SR Auto Lamborghini Aventador Project 700 front 3/4 view

SR Auto Project 700 Lamborghini Aventador is a Winter Beater for Powerball Winners

SR Auto Lamborghini Aventador Project 700 front 3/4 view

Normally, when it gets to be the time of the year when the air turns cold and precipitation starts falling to earth in crystalline form, all the cool cars get put away until Jack Frost is back on his way. Classic cars, supercars and other automobiles that occupy a place outside the mainstream get to spend winter in warm, dry garages, spared from the damaging effects of metal-munching road salt and frozen tree branches pummeling the roof. Such practices are, as any Vulcan and most non-Vulcans will tell you, only logical when dealing with vehicles worth so much.

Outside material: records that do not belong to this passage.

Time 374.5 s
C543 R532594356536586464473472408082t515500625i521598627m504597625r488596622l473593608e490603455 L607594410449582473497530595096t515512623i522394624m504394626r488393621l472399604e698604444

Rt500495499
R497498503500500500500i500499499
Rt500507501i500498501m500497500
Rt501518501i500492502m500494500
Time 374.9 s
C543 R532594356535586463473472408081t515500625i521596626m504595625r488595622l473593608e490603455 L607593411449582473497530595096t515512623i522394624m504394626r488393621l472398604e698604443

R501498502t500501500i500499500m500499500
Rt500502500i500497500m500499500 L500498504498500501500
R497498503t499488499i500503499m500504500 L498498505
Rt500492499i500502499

Then again, the very act of buying a supercar is illogical. No one needs a kneecap-high two seat rocketship with many hundreds of horsepower and costing many hundreds of thousands of dollars; people merely want such cars. So modifying a Lamborghini Aventador to make it more suitable for winter driving isn’t really all that whack-a-doodle, is it? Canadian tuner SR Auto doesn’t seem to think so.

SR Auto Lamborghini Aventador Project 700 rear 3/4 view

Dubbed “Project 700” by its makers, this raging bull wears a PUR Design body kit consisting of a front lip, side skirt extensions, rear diffuser and fixed rear spoiler. The wheels also come from PUR; specifically, they’re satin black 4OURs measuring 19” across in front and 20” in back. And, curiously, a PUR lowering kit has also been installed.

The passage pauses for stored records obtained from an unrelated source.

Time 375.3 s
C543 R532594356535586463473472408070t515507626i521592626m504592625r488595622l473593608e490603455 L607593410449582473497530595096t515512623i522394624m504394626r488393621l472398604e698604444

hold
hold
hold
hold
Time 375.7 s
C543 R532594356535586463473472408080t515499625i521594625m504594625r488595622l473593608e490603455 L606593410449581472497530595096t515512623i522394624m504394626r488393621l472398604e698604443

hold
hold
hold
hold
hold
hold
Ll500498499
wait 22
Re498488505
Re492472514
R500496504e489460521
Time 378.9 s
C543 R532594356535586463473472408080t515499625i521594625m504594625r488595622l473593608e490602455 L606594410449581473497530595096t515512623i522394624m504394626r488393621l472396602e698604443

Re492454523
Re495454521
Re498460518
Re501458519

We say “curiously” considering some of the other noteworthy items fitted to this Lamborghini. Those custom wheels wear a set of Pirelli Sottozero winter tires, plus this car has something very few other supercars have: A Thule ski box (finished in satin black to match the wheels and the vinyl wrap covering the body) suspended above the engine cover on a rack. By installing that ski box, SR Auto probably quadrupled the Aventador’s trunk space!

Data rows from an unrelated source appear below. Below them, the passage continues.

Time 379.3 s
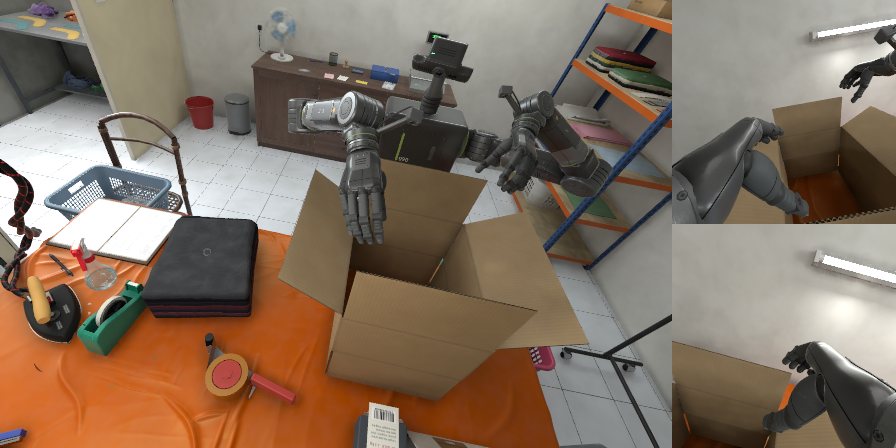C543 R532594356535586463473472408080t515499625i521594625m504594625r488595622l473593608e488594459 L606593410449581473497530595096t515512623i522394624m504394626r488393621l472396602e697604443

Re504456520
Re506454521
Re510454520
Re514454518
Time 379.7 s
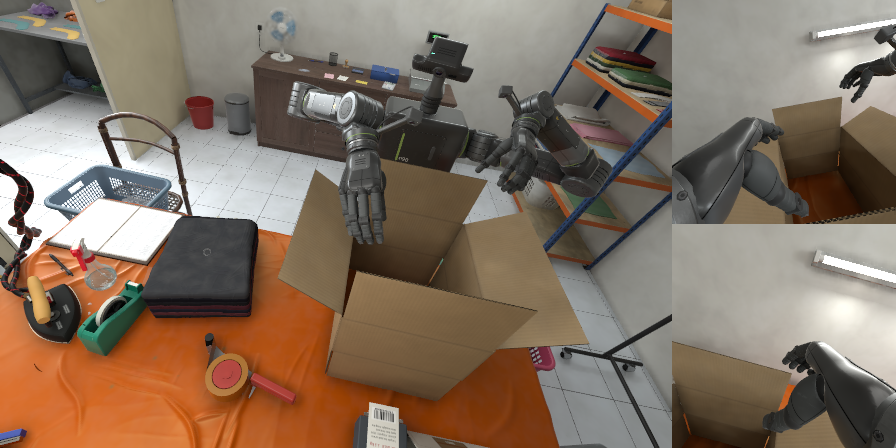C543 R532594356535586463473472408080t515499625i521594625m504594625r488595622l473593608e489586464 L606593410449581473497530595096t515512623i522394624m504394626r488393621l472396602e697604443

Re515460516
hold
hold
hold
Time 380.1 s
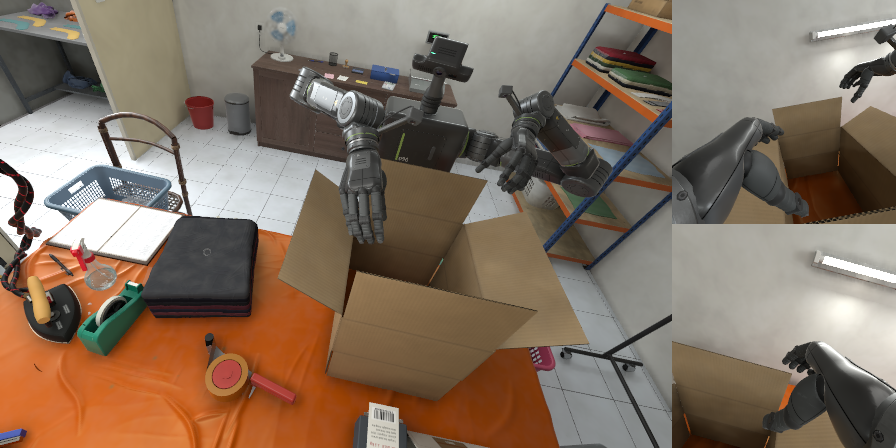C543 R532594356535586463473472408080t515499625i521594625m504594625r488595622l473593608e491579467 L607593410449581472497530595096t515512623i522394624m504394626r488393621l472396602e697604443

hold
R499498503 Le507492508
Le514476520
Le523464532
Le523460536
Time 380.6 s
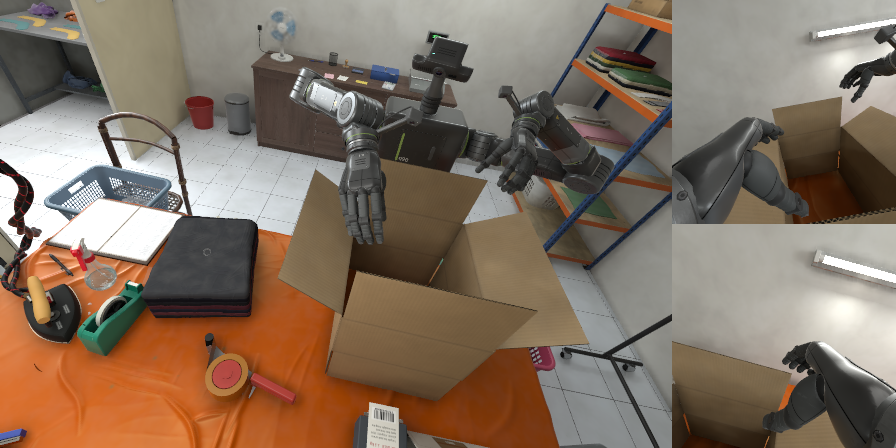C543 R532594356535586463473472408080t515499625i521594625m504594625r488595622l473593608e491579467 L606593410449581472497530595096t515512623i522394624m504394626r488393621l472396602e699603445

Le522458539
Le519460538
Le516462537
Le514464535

SR Auto Lamborghini Aventador Project 700 front view

This is not to say, of course, that this is suddenly the most practical car for venturing over the river and through the woods to Grandmother’s house: It’s still got a 691 horsepower 6.5L V12 that slurps premium unleaded like it’s going out of style, a single-clutch sequential transmission that changes gear with all the subtlety and finesse of a derailing bullet train, and it only has room for two people. But hey, at least it has all-wheel-drive, so you’re less likely (very, very slightly less likely) to get stuck when trekking to and from the slopes.